Engelhardt (Hrsg.)
Lexikon Orthopädie und Unfallchirurgie

Säuglingsosteomyelitis

Synonyme

Akute hämatogene Säuglingsosteomyelitis; Säuglingsarthritis; Säuglingscoxitis

Englischer Begriff

Infant osteomyelitis

Definition

Eitrige Arthritis mit oft fulminantem Verlauf, die nach Durchbruch eines metaphysären oder epiphysären Osteomyelitisherds in das (Hüft-)Gelenk entsteht. Sie tritt bei Säuglingen und Kleinkindern bis zum 18. Lebensmonat auf.

Pathogenese

Anamnestisch werden häufig vorangegangene Allgemeininfektionen (z. B. Nabelschnurinfektion und Entzündungen im HNO-Bereich) berichtet. Die Ausbreitung der Infektion erfolgt vom primären Manifestationsort der Metaphyse des Femurs entlang der im Säuglingsalter noch offenen epi-/metaphysären Gefäßverbindungen bis in die Epiphyse. Regelmäßig kommt es zu einer Mitbeteiligung des Hüftgelenks. Häufigste Erreger sind Staphylococcus aureus und Staphylococcus epidermidis (50 %), Streptokokken (25 %) und Haemophilus influenzae.

Symptome

Im Vordergrund steht ein akuter Verlauf mit ausgeprägten Allgemeinsymptomen und hohem Fieber. Lokal besteht eine starke Druckschmerzhaftigkeit des Oberschenkels ohne auffällige Schwellung oder Rötung, die zu einer Schonhaltung der betroffenen Extremität in Zwangsstellung führt.

Diagnostik

Klinisch besteht ein meist palpabler, unter erheblichem Druck stehender eitriger Erguss. Die laborchemischen Entzündungsparameter (BSG, CRP, Leukozyten) im Blut sind erhöht. Sonographisch zeigen sich ein subperiostaler Abzess und ein Gelenkerguss. Radiologisch bestehen in der Frühphase eventuell ein durch den Erguss verursachter Schatten sowie feine periostale Reaktionen. Der Erregernachweis gelingt aus den Blutkulturen. Eine Gelenkpunktion ist vorab nicht erforderlich, da das Punktat häufig steril ist.

Differenzialdiagnose

Coxitis fugax, rheumatoide Arthritis (juvenile Form).

Therapie

Die Säuglingsosteomyelitis ist ein orthopädischer Notfall, der die sofortige chirurgische Gelenkeröffnung erfordert, da es sonst zu ausgeprägten Destruktionen der gelenknahen Knochen und nachfolgend schweren Wachstumsstörungen kommen kann.

Akuttherapie

Unmittelbares chirurgisches Vorgehen zur Sanierung des Gelenks mit Gelenkeröffnung, Gelenkspülung und Synovektomie. Einlage einer großlumigen Redon-Drainage.

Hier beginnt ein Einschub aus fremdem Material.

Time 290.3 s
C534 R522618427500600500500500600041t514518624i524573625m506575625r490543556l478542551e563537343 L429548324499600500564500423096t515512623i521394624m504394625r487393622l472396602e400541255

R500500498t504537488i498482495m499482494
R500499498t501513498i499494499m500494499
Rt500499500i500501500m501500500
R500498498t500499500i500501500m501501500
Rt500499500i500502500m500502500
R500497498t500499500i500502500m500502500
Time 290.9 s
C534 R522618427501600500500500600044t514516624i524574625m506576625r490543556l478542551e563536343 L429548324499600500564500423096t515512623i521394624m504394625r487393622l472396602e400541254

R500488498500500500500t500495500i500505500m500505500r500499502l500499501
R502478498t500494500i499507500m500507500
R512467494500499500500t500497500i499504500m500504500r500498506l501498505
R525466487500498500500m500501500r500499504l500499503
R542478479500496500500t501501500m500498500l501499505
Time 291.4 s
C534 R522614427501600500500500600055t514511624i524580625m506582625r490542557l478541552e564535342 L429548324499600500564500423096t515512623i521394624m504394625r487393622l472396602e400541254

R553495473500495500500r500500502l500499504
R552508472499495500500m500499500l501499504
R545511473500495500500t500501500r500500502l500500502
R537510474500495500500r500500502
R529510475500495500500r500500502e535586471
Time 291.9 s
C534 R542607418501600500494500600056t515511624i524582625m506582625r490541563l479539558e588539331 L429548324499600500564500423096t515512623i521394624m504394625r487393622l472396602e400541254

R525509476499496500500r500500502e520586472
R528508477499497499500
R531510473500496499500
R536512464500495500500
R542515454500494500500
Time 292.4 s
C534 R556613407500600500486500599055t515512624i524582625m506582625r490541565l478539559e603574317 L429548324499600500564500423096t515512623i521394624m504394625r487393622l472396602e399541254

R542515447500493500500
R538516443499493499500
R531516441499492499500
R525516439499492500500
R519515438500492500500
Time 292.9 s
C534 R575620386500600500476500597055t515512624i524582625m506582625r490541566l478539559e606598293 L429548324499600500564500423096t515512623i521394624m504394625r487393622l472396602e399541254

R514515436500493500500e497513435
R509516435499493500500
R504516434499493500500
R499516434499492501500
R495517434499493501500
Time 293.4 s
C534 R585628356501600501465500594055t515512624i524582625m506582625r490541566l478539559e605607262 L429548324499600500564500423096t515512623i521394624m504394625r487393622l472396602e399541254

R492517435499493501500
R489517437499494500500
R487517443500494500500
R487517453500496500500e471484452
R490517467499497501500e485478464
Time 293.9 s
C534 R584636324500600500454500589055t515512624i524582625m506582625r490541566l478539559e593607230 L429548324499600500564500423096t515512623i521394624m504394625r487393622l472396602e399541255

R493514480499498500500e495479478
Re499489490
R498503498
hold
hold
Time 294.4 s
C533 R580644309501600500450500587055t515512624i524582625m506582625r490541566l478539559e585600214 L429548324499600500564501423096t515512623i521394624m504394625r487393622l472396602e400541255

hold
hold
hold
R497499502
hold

Konservative/symptomatische Therapie

Ein alleiniges konservatives/symptomatisches Vorgehen ist obsolet.

Postoperativ erfolgt die Ruhigstellung in Gips oder Schiene für einige Tage. Im Anschluss erfolgt eine funktionelle Nachbehandlung und Physiotherapie. Bei Distensionsluxation wird ein Becken-Bein-Gips in Sitzhockstellung angelegt.

Medikamentöse Therapie

Initial erfolgt die Antibiose mit einem Breitbandantibiotikum parenteral. Nach Vorliegen des Antibiogramms sollte sie entsprechend modifiziert werden. Diese Therapie wird durch Analgetika und Antiphlogistika ergänzt.

Operative Therapie

Notfallmäßige chirurgische Gelenkeröffnung mit Gelenkspülung und Synovektomie. Die Gelenkkapsel wird nicht verschlossen. Es erfolgen die Einlage einer großlumigen Redon-Drainage und der schichtweise Wundverschluss.

Dauertherapie

Die Antibiotikagabe ist bis zur Normalisierung der laborchemischen Entzündungsparameter erforderlich.

Bewertung

Bei frühzeitiger Diagnosestellung und unmittelbarer adäquater Behandlung ist die Prognose gut und es kann die vollständige Wiederherstellung in zwei bis drei Wochen erreicht werden. Fortgeschrittene Prozesse führen zu ausgeprägten Destruktionen des Gelenks und der angrenzenden Knochen mit Distensions- und Destruktionsluxationen, Nekrosen von Schenkelhals und Femurkopf und Chondrolysen. Es treten schwere Wachstumsstörungen auf. In manchen Fällen werden sekundär rekonstruktive Maßnahmen erforderlich.

Nachsorge

Patienten mit Destruktion der Wachstumsfuge sollten bis zum Wachstumsabschluss regelmäßig nachuntersucht werden.